Sfoltire i ranghi e ripartire all’insegna del nuovo progetto. Il direttore sportivo Angelozzi ha già da tempo dato inizio alla «fase 1», che prevede la cessione dei giocatori con gli ingaggi più onerosi (e che non rientrano nei piani di De Canio) e di quelli che vantano un mercato di tutto rispetto, in serie A o all’estero. Su tutti Esposito: piace a Roma, Genoa e Fulham. Diamoutene ha estimatori soprattutto in francia. Con le valigie pronte Edinho, Ariatti e Zanchetta In arrivo Siligardi?
Il Lecce inizia dalle cessioni
di Marco Seclì 

LECCE - Sfoltire i ranghi e ripartire all’insegna del nuovo progetto.
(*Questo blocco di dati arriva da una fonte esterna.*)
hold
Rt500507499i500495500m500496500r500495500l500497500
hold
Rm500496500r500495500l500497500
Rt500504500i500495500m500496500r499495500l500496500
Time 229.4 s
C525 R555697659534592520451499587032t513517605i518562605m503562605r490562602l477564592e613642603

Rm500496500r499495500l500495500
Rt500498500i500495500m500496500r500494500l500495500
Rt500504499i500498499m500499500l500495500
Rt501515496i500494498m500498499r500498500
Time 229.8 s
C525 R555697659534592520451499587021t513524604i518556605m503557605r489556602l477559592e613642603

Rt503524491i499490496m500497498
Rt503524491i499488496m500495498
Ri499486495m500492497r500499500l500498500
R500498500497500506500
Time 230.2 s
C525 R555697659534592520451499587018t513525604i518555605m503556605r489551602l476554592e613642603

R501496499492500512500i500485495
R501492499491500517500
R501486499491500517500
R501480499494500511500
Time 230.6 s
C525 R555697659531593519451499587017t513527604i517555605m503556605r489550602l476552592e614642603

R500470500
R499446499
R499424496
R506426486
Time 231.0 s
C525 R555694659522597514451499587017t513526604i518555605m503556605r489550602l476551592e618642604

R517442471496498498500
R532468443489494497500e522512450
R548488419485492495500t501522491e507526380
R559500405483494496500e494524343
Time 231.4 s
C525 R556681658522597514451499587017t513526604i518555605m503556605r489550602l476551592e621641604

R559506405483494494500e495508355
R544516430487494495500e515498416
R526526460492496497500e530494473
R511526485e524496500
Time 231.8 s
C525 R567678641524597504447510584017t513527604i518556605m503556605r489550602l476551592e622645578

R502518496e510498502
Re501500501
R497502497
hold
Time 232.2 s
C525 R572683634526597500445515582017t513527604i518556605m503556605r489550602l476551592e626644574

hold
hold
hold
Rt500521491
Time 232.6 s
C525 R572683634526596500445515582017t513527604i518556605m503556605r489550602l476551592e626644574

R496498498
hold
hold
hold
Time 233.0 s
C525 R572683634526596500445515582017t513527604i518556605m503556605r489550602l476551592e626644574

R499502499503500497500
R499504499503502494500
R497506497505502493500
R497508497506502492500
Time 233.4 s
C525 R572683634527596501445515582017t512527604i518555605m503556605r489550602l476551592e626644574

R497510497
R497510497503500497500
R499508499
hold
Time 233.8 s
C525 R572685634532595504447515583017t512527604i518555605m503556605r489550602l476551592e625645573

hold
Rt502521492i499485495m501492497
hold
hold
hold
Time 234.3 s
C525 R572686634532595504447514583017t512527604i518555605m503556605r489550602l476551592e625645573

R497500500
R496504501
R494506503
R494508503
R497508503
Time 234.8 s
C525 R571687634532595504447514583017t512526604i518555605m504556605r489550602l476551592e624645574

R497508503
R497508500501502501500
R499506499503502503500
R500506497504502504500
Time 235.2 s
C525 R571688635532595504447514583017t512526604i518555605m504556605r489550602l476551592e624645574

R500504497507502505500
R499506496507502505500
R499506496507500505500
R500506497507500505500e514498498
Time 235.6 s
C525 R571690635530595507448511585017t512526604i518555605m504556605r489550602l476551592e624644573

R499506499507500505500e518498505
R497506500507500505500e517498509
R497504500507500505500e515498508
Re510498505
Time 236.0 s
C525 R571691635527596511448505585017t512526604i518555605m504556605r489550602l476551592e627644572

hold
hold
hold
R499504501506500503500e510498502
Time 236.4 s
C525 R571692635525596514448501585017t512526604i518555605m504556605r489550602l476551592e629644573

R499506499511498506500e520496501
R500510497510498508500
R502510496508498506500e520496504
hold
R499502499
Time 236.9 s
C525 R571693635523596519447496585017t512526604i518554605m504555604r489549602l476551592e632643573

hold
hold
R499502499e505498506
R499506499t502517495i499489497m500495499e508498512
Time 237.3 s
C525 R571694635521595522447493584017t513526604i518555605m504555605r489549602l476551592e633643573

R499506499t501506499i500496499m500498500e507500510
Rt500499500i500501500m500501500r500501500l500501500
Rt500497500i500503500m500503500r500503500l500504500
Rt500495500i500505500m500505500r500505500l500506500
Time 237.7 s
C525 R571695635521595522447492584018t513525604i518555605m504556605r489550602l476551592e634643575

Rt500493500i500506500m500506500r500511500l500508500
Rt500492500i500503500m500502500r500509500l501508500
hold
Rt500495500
Il direttore sportivo Guido Angelozzi ha già da tempo dato inizio alla «fase 1», che prevede la cessione dei giocatori con gli ingaggi più onerosi (e che non rientrano nei piani di De Canio) e di quelli che vantano un mercato di tutto rispetto, in serie A o all’estero.

Chiusa con l’Atalanta l’operazione Tiribocchi, il direttore sportivo, come gli ha chiesto la società, cercherà di ricavare il massimo dalla cessione di altri elementi di punta.

Andrea Esposito, fresco d’azzurro, è in cima alla lista dei partenti eccellenti. Oltre al già noto interessamento della Roma, sul giovane difensore salentino si è fiondato anche il Genoa. Ma non mancano i corteggiatori esteri, tra cui gli inglesi del Fulham.

Diamoutene, invece, di rientro dalla Roma, ha estimatori soprattutto francesi (Sochaux in testa). Un altro centrale giallorosso che piace a molti è il brasiliano Fabiano, che ha dimostrato il suo valore anche in serie A. Se arriveranno offerte valide, anche lui potrebbe partire.

Destinati a lasciare il Salento anche Edinho, Ariatti e Zanchetta. In molti avevano bussato per Munari (in comproprietà col Palermo), ma l’infortunio del centrocampista emiliano potrebbe frenare i pretendenti. Pure il portiere Benussi potrebbe cambiare aria se arriverà l’offerta giusta. In attacco, il Lecce dovrà definire la comproprietà di Cacia con il Piacenza, club con cui condivide anche il cartelino di Tulli.

La «fase 2» prevede invece un ringiovanimento della rosa. De Canio ha manifestato l’intenzione di continuare con il 4-4-2. E per applicare la sua idea tattica il Lecce è a caccia di due esterni alti (Munari, dopo l’intervento al crociato, non rientrerà prima di ottobre).

Tra i nomi sussurrati da radiomercato c’è anche quello del giovane interista Luca Siligardi, quest’anno al Piacenza dopo la breve esperienza col Bari. Piacciono anche tre giovani della Roma: il centrocampista brasiliano Filipe, il gioiello della Primavera Marco D’Alessandro (esterno d’attacco che ha già esordito in A) e il promettente esterno difensivo Alessandro Crescenzi.

Intanto la società ha comunicato che anche quest’anno sarà Tarvisio la sede del ritiro precampionato, che si aprirà a luglio in data da stabilire.